そうでなくても現代は何かとストレスの多い社会です。ストレスによって、歯軋りや無意識に食いしばりをなさっている方は歯にトラブルが起こりやすいので要注意です。

爪楊枝の使い方

 つま楊枝で歯の奥までさしてはいけない。歯茎を痛めるからである。


 住人のコメント:そのとおりです。爪楊枝は歯茎を傷めてしまいますのでなるべくなら歯間ブラシを使いましょう。

巻第六
予防が大事
病気にかかる前に、予防をしておけば病気にはならない。病気になってから薬を飲んでも、なかなか治らない。小さな欲望を我慢しておけば、大病にかからない。大病は、つらいものだ。つらい大病のことを思えば、病気にならないように予防するのが大事である。


 住人のコメント:江戸時代から予防が大事ということは理解されていたようですが、これを実行するのはナカナカ難しい。住人もわかっちゃいるけど「メタボ」です。(現在ジムで必死に汗をかいていますが・・・)

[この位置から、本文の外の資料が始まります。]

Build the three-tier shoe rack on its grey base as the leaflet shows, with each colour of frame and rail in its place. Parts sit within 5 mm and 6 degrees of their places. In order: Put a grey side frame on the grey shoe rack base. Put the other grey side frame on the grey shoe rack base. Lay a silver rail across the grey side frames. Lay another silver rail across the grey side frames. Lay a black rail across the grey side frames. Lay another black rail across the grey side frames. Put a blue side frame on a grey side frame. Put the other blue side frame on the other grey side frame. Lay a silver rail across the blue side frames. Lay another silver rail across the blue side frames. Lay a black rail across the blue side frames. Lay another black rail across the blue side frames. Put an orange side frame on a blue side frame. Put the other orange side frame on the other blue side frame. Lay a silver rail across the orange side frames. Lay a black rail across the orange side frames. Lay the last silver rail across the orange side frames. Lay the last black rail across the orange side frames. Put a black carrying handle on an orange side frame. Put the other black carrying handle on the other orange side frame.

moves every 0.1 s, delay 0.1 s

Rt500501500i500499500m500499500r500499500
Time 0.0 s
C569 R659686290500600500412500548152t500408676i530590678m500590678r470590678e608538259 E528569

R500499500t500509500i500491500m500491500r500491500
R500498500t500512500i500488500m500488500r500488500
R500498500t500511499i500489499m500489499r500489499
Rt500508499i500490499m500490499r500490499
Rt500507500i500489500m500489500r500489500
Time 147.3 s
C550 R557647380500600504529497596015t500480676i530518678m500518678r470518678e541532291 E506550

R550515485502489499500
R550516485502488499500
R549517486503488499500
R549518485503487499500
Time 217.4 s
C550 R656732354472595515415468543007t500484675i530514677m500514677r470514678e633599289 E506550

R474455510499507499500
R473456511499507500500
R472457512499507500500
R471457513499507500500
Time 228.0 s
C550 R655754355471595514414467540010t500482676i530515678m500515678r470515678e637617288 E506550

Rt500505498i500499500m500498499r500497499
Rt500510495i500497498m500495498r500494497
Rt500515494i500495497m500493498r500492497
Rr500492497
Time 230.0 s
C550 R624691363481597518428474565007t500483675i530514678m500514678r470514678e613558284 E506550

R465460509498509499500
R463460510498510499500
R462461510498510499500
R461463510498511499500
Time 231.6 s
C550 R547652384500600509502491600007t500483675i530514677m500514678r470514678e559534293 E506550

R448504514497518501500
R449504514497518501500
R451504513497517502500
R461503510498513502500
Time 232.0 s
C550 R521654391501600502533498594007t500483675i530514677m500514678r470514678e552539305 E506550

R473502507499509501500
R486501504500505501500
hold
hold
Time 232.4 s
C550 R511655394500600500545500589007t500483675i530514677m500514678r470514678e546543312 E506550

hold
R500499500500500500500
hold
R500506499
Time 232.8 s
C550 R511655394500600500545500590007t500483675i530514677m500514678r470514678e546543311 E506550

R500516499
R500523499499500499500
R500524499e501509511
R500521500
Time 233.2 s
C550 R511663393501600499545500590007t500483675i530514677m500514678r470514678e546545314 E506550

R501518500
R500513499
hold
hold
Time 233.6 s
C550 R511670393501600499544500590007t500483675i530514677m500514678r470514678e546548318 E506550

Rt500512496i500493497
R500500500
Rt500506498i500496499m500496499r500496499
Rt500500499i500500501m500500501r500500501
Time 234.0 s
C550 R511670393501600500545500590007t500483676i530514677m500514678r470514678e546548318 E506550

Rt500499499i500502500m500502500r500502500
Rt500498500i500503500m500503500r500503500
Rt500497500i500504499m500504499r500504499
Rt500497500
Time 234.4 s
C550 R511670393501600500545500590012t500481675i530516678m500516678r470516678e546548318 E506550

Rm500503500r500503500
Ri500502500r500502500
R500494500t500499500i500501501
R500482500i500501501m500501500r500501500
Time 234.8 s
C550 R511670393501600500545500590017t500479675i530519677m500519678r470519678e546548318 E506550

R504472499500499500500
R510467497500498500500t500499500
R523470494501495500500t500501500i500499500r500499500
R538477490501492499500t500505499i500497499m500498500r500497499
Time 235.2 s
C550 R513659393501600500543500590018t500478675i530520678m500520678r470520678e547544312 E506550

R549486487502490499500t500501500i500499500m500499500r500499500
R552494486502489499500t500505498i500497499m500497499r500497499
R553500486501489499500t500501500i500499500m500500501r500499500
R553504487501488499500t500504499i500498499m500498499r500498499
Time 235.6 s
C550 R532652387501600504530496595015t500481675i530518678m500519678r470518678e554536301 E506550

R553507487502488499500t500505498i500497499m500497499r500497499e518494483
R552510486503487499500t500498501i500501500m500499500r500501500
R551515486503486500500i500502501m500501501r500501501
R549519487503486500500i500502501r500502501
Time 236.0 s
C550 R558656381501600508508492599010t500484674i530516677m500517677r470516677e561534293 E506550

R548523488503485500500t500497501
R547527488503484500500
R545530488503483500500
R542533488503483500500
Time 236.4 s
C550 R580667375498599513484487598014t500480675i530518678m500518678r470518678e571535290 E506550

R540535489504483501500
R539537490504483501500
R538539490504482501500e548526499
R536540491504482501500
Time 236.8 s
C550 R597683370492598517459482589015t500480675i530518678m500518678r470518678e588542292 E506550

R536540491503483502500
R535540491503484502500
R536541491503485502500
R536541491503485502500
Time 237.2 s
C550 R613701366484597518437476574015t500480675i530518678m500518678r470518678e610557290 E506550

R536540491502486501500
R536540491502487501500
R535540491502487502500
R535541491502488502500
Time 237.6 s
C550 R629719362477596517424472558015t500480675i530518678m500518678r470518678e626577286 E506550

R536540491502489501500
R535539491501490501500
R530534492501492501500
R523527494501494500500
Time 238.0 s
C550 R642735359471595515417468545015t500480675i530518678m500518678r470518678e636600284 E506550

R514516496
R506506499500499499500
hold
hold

最近はPMTC(健康な時に歯医者さんでクリーニングをしましょう)という概念が普及しつつあります。

健康保険の制度が縮小傾向になる現在、病気にならないことが、経済的にも一番の防衛手段です。
歯医者さんは痛くなってからでなく、健康なときに行くところになりつつあります。
 

 先人が江戸時代にこのような鋭い指摘をしているにもかかわらず、現代においても相変わらずむし歯や歯周病が蔓延しています。

現代人は未だ江戸時代と同じようなところを右往左往しているようです。

もちろん自分を含めてですが、本来人間はまったく懲りない性格なのか、そうでなくても進歩がないようにおもえます。

人間は その個人の一生においても、連綿と続いてきた世代間においてもそう簡単に変わるものではないのかもしれません。